Была и старшая сестра, жена машиниста. Она жила рядом, в чистеньком белом домике, растила четырех рыжих ребятишек и разводила на заднем дворе боевых петухов.
Мистер Адамс, тщедушный, тихий человечек, служил на железной дороге телеграфистом. Он вырезал фигурки из мягких желтых сосновых чурок: все столы и каминные доски в доме были уставлены причудливыми плодами его стараний. Его родители содержали когда-то лавочку в Мобиле; потом, в трудные времена сразу после Гражданской войны, их занесло в здешние края. Серые кроткие глаза его, большие, лучистые, — взгляд их был исполнен неизбывной нежности, скорби по всему сущему — никогда не меняли выражения. У его дочери Лорены были такие же.
Через две недели Уильям обручился. Через четыре был обвенчан и уехал домой.

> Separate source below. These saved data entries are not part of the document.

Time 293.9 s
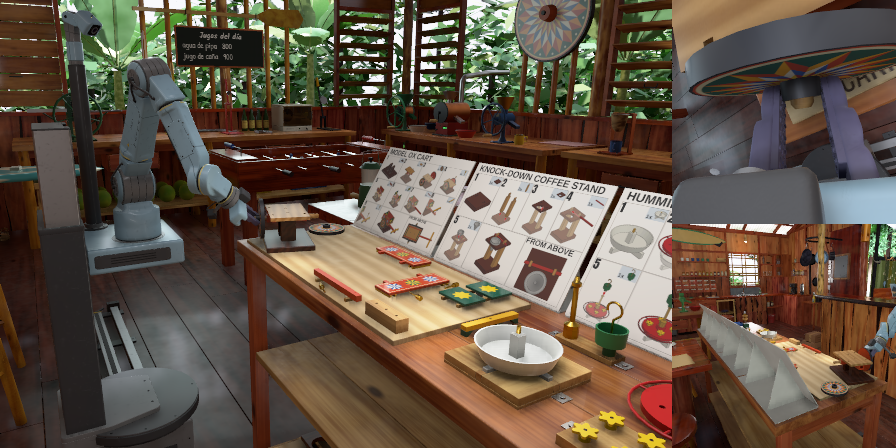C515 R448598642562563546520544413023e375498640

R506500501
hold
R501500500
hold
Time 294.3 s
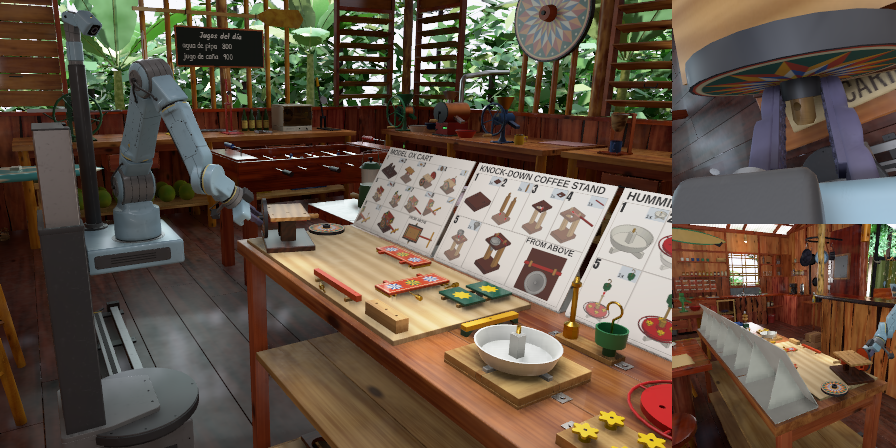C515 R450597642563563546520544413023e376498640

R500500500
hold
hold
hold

Молодые зажили у родителей Уильяма, в старом доме невдалеке от реки Провиденс. К дому пристроили новое крыло и широкую веранду, которую Лорена обсадила белыми глициниями. Пристройка подоспела к тому времени, как у них родился первый ребенок — девочка. Ее назвали Абигейл.
Прошло меньше года, и в августе Лорена снова разрешилась от бремени, теперь уже мальчиком, которому дали имя Уильям.
Это был крупный ребенок, тяжелый и толстенький. Лорена лежала в постели и улыбалась, большие серые глаза ее сияли.
— И ничего страшного, — говорила она мужу. — С каждым разом все легче. Этот мне достался совсем легко.
Через три дня сиделка-негритянка заметила, что у роженицы как-то чересчур ярко и лихорадочно блестят глаза. Она пощупала ей щеку, потом шею. Лорена сказала:
— Сегодня жаркий день, хотя в августе всегда так.
Сиделка улыбнулась ей и тихонько вышла в холл позвать мать Уильяма. Та пошла к сыну.
— Горячка, — просто сказала она. — Езжай за врачом.
Уильям поехал; он так загнал коня, что пришлось его бросить и возвращаться на докторской бричке. Это было почти на закате. Кожа у Лорены стала сухая и шероховатая на ощупь, губы запеклись и потрескались.
— Такой жаркий день, — говорила она. — Как бы у маленького не выступила сыпь.
Она не переставала беспокоиться об этом, и наконец ей принесли показать ребенка. Она развернула бумажное одеяло, осмотрела все тельце и только тогда поверила, что у мальчика нет потницы. Жар все поднимался, она много смеялась и болтала, обращаясь к каким-то людям, — Уильям их не знал. Или принималась напевать обрывки песенок, чаще всего — той, которая называлась ее именем «Лорена».
Ее оборачивали влажными простынями, сбрызнутыми камфарой. Ей, как велел врач, давали с ложечки виски с хинином. Послали даже за знахаркой-негритянкой. Та развесила по четырем углам комнаты мешочки из змеиной кожи, а потом вышла и примостилась на краю двора, сразу за новой верандой — развела там, несмотря на жару, небольшой костер и просидела над ним до утра, молилась своим богам.